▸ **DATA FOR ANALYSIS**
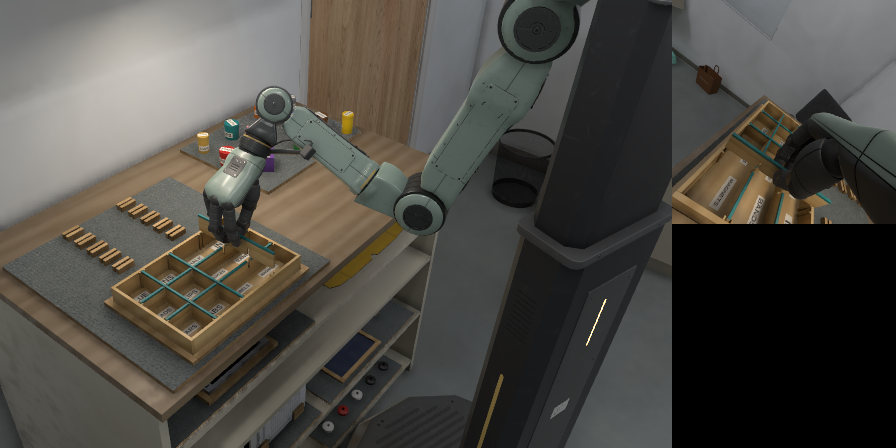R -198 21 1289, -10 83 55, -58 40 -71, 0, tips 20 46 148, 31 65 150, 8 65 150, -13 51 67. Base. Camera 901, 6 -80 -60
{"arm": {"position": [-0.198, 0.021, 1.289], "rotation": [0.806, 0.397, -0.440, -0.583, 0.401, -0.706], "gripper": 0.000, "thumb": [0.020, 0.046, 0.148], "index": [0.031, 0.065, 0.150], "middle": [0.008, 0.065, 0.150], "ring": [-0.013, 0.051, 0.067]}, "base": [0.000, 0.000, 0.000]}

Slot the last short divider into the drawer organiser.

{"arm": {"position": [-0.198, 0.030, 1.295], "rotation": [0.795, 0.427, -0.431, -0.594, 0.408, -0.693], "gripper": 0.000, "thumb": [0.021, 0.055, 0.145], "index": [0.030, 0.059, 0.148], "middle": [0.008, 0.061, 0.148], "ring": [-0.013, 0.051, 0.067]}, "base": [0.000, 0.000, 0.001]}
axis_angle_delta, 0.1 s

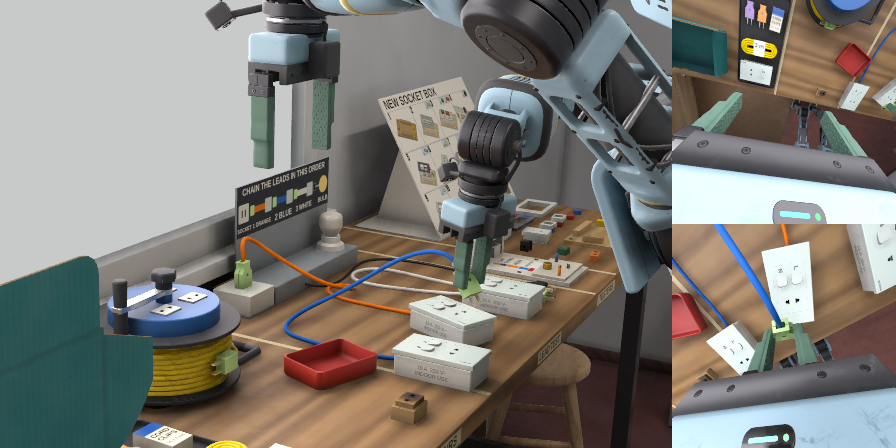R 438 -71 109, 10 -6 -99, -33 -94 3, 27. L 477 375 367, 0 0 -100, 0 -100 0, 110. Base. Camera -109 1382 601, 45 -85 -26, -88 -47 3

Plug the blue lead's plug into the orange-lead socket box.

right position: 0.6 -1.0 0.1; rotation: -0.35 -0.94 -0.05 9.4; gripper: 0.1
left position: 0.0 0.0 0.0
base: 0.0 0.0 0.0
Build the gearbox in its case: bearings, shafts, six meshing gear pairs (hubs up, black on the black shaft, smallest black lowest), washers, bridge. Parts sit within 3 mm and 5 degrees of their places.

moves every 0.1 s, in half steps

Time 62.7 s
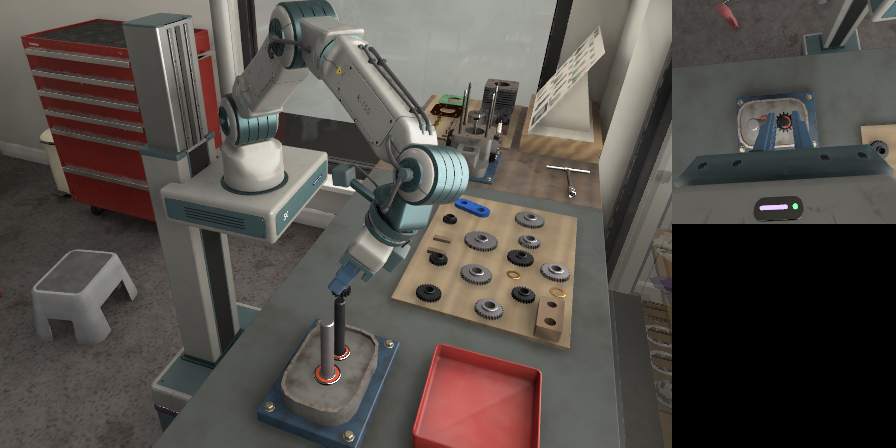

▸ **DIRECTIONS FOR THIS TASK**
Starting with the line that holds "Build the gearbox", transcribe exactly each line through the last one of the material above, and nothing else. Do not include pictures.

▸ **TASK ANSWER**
Build the gearbox in its case: bearings, shafts, six meshing gear pairs (hubs up, black on the black shaft, smallest black lowest), washers, bridge. Parts sit within 3 mm and 5 degrees of their places.

moves every 0.1 s, in half steps

Time 62.7 s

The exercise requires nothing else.